In the totally opposite conditions of the desert, plants have adopted spectacularly different forms (and a different method of photosynthesis, so their pores open only at night).

Their mission is to preserve water, through their succulent architecture, and to prevent tissue damage caused by the light and the heat.

The ridges and valleys of the golden barrel cactus permit the plant to cast its own shade between the ridges as the sunlight traverses it.

Some have small leaves held upright to minimize sun exposure, and some, like the familiar prickly-pear cactus, the opuntia, dispense with leaves. The photosynthesizing pads are modified stems.

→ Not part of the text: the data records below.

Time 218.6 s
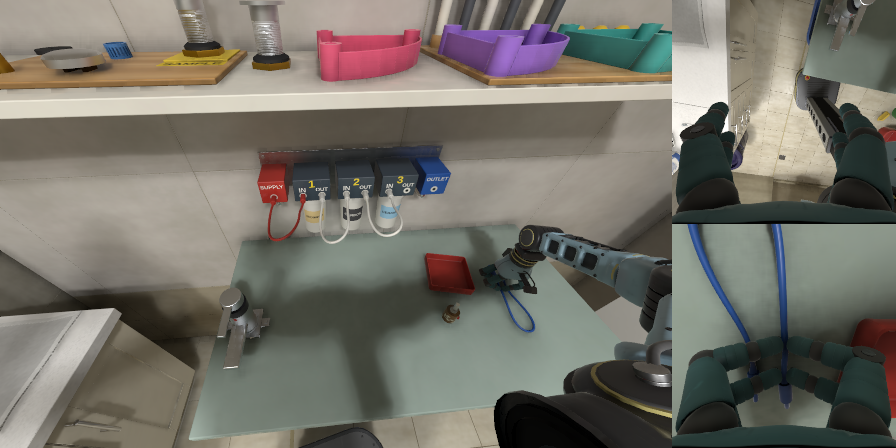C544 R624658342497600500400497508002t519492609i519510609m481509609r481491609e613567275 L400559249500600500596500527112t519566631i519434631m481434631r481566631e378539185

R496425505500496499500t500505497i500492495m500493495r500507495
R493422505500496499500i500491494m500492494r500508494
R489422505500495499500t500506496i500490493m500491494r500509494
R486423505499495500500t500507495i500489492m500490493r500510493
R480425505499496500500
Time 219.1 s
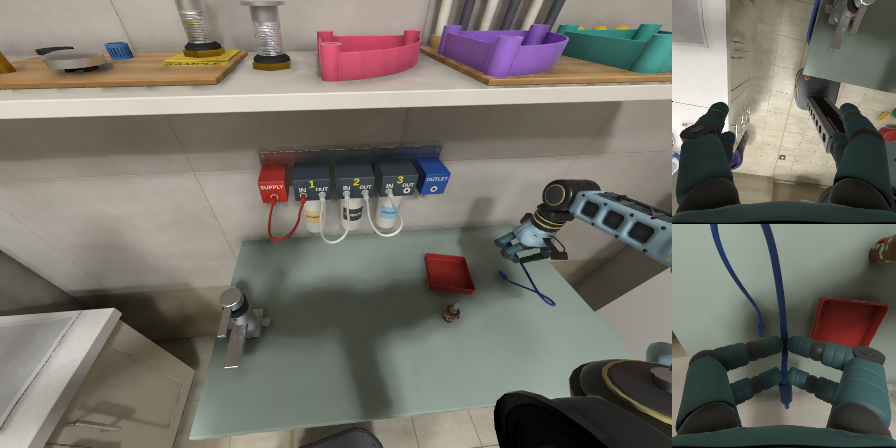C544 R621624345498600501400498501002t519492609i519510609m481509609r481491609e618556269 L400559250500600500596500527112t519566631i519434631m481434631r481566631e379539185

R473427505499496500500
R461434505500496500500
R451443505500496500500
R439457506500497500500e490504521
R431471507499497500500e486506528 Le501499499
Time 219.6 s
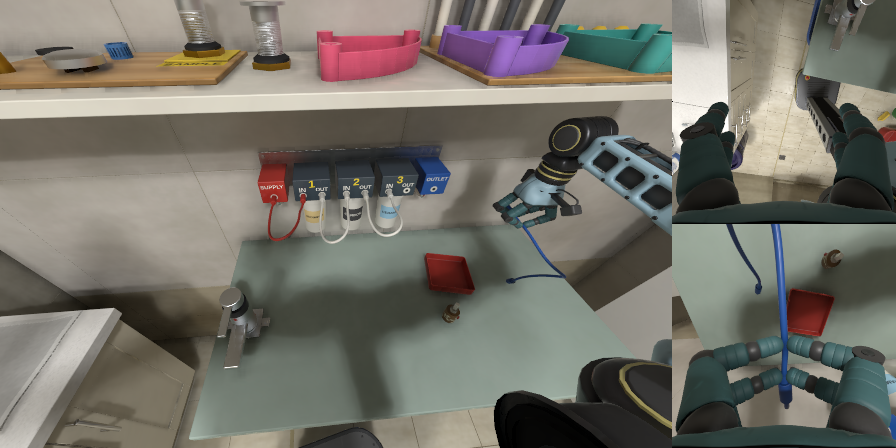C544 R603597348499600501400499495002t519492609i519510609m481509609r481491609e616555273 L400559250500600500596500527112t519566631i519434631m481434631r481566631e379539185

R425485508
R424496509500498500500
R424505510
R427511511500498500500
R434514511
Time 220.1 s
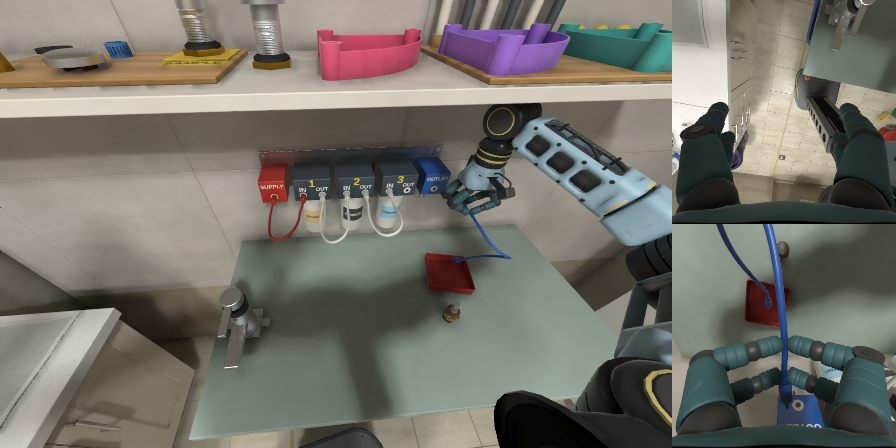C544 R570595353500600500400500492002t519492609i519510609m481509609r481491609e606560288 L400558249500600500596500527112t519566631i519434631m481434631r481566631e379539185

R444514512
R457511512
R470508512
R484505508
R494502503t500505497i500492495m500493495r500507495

Nearby, an impressive (and endangered) golden barrel cactus the size of a pouf deals with the light with ingenuity. Its exterior is a series of ridges and valleys, like an accordion. This permits the plant to cast its own shade between the ridges as the sunlight traverses it. “Probably at the point where it would be overheating, the sun will move on a millimeter or so,” he said. In the wild, a cactus this size would be a century old. This pampered example is probably 30 to 40 years old, McLaughlin said. The sun has fed it well.

At the other end of the desert house, he stops to pluck a leaf from a ground hugger, Haworthia truncata. It is dark green and fleshy, and when he splits it open, he shows that the top of the structure is filled with a clear jelly that sits between the sunlight above and the chloroplasts below. “It’s basically a diffuser panel,” he said, likening it to the way gardeners whitewash greenhouses in the summer to reduce the sun’s energy.

If solar panels are black, to maximize their light absorption, why aren’t plants black? (A few shade lovers are close to it.) “Well, they would burn up,” McLaughlin said. Green is a good compromise — dark but not too dark. “It ends up being a happy medium.”

The plants may go to bed on Monday a little hungrier, but they’ll be all right. The most beautiful thing about a solar eclipse is that it passes.